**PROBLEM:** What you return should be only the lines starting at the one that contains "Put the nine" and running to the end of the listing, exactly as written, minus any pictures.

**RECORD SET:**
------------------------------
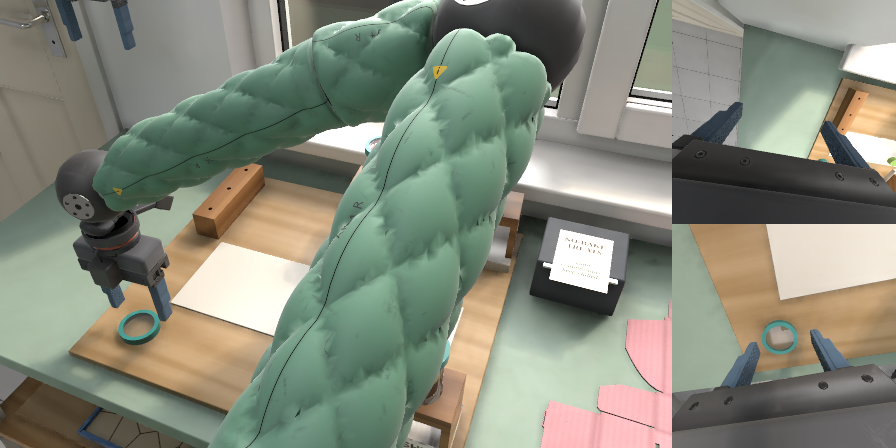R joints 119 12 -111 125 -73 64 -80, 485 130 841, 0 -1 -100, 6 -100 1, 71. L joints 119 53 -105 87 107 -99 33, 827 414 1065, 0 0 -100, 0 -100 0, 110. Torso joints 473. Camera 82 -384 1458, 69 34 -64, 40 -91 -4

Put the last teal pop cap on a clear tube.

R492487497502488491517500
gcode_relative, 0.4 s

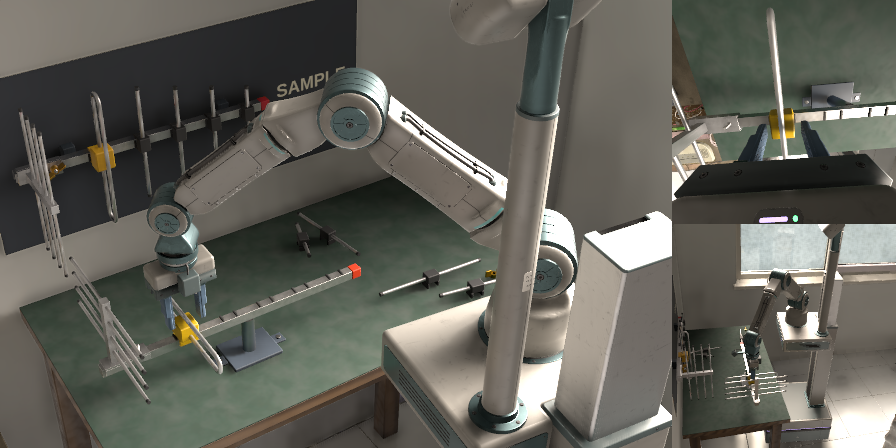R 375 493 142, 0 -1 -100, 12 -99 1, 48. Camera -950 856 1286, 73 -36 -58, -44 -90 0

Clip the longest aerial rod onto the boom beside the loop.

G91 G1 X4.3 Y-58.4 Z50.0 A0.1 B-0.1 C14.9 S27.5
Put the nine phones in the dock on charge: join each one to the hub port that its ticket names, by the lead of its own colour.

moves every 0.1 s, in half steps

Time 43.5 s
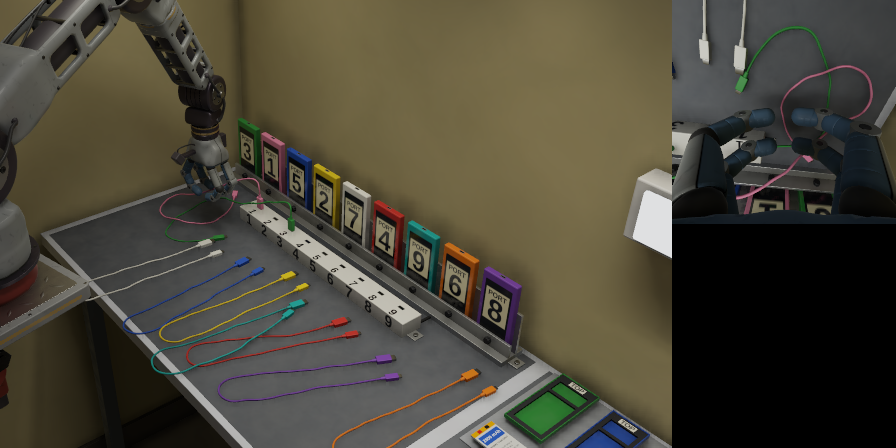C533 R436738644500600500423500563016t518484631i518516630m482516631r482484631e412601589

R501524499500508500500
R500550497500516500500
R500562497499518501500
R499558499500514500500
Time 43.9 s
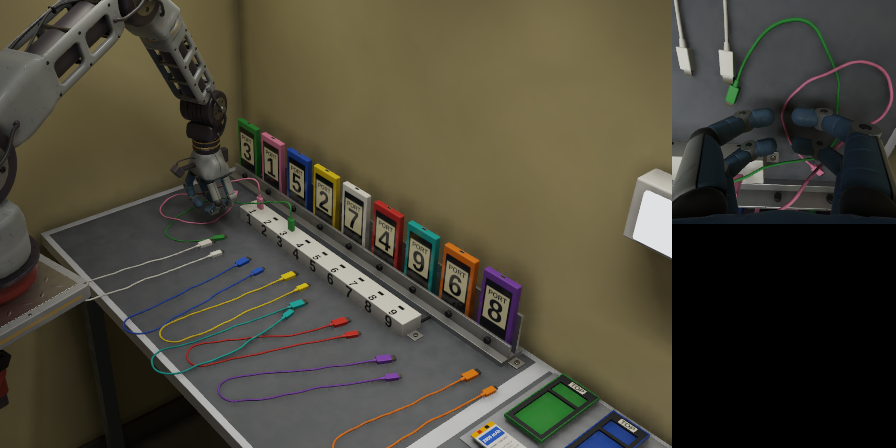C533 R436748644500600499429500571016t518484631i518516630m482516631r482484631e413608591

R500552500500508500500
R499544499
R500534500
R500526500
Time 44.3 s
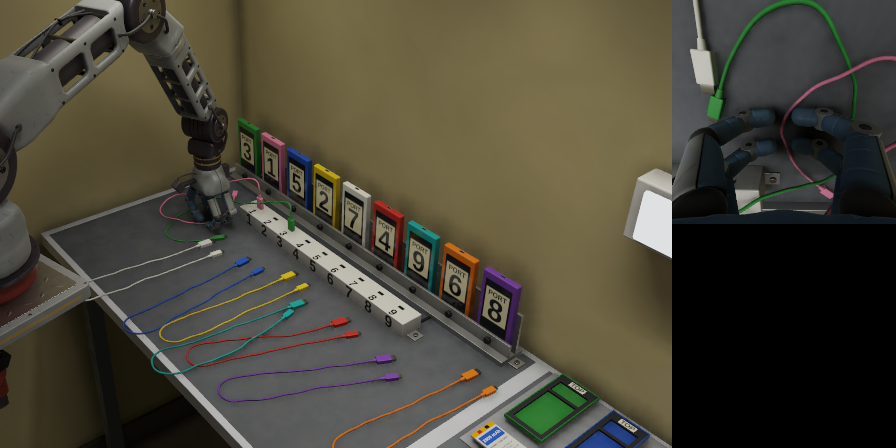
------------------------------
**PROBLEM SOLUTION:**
Put the nine phones in the dock on charge: join each one to the hub port that its ticket names, by the lead of its own colour.

moves every 0.1 s, in half steps

Time 43.5 s
C533 R436738644500600500423500563016t518484631i518516630m482516631r482484631e412601589

R501524499500508500500
R500550497500516500500
R500562497499518501500
R499558499500514500500
Time 43.9 s
C533 R436748644500600499429500571016t518484631i518516630m482516631r482484631e413608591

R500552500500508500500
R499544499
R500534500
R500526500
Time 44.3 s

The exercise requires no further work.